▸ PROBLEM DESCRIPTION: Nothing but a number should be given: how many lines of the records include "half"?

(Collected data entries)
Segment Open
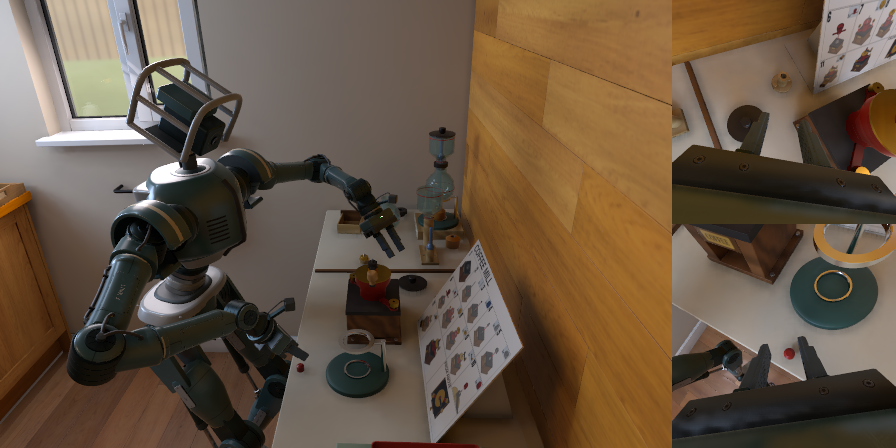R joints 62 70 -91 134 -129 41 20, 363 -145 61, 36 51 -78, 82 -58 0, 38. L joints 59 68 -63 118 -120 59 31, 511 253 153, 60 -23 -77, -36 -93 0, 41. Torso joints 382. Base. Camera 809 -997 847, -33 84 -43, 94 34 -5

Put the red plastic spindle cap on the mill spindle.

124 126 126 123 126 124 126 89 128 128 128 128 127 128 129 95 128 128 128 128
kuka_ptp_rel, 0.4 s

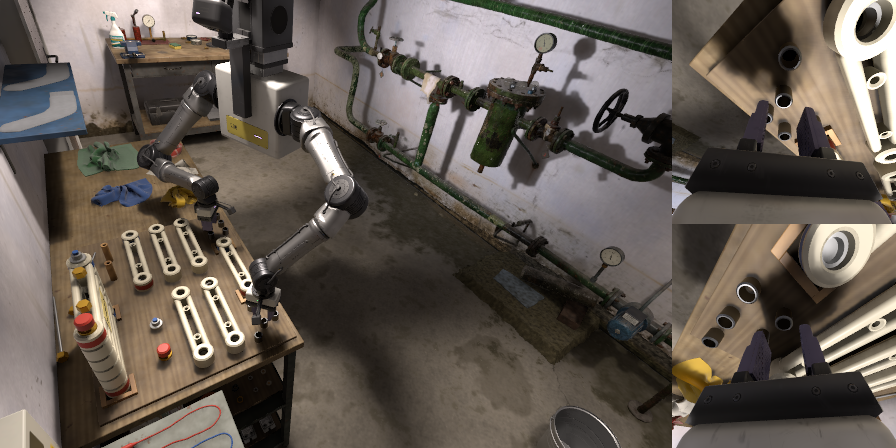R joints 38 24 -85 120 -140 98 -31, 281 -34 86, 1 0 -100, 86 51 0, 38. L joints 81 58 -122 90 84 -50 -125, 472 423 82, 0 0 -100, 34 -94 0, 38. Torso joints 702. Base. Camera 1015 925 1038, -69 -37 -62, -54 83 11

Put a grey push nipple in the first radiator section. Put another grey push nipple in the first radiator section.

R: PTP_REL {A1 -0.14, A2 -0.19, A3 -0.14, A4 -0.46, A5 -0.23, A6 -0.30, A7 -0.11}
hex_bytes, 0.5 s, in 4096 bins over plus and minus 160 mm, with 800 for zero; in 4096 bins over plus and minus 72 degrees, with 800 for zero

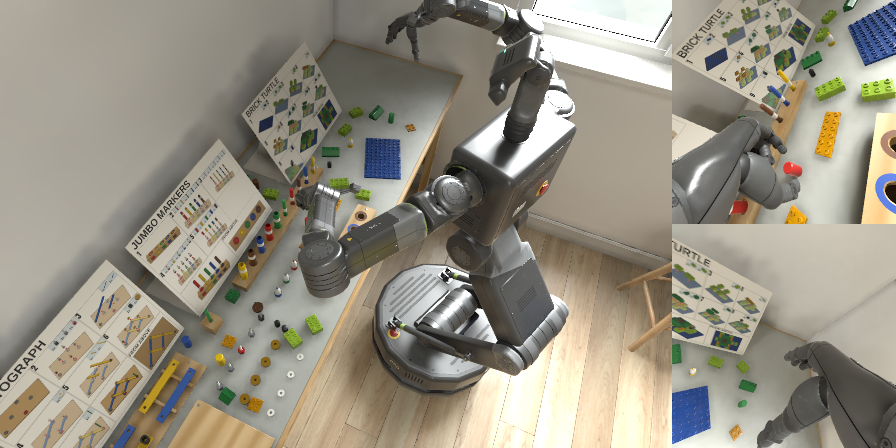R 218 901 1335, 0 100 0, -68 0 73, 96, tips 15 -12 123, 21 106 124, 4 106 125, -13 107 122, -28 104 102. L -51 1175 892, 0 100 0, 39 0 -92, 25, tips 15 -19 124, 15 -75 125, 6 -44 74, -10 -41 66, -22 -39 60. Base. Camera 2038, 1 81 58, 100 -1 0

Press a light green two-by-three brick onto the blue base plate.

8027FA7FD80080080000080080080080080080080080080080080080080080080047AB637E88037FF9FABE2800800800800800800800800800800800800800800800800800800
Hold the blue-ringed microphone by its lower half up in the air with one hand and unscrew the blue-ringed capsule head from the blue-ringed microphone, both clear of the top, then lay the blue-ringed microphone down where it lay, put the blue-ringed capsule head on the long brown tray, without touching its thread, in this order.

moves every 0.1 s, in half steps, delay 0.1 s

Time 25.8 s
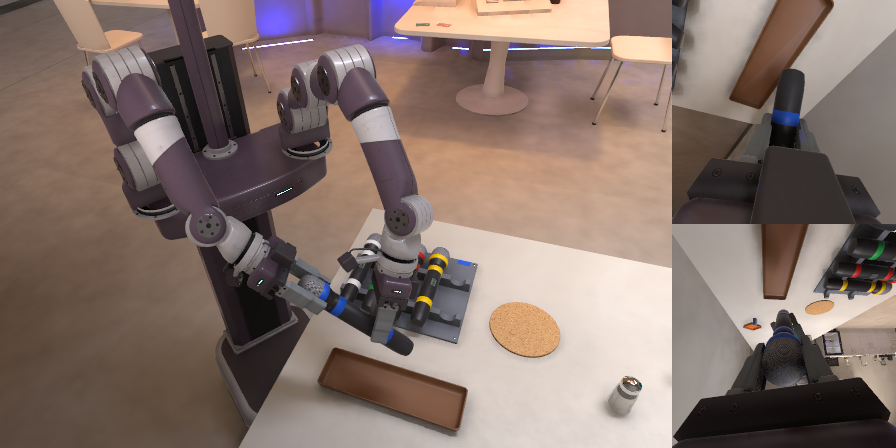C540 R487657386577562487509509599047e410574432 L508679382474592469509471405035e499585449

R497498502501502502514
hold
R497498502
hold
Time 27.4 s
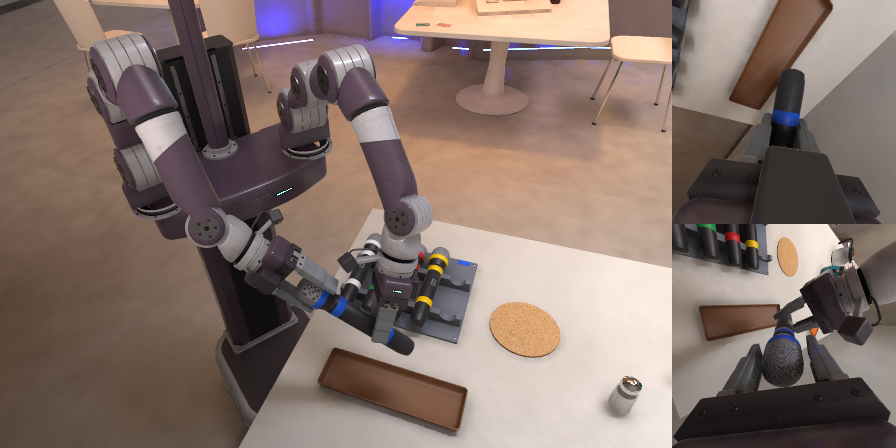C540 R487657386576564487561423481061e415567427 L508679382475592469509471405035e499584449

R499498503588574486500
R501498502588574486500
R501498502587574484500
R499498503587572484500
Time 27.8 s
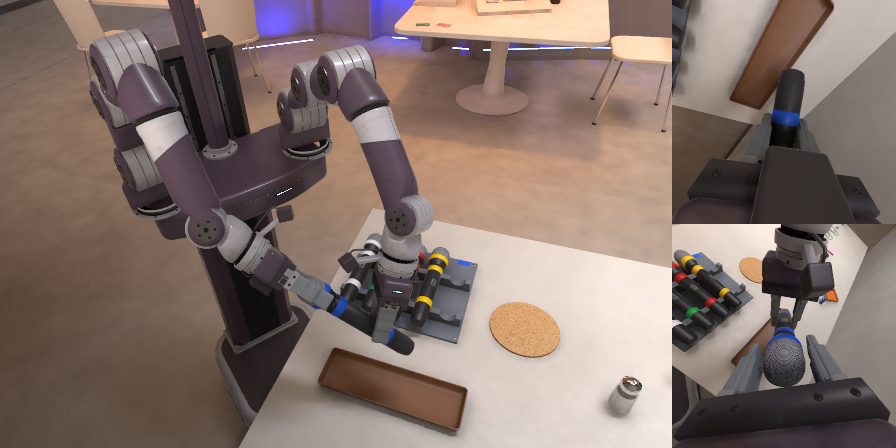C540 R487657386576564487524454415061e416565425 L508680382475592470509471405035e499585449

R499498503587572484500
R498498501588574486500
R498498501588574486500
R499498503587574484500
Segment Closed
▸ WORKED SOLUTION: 2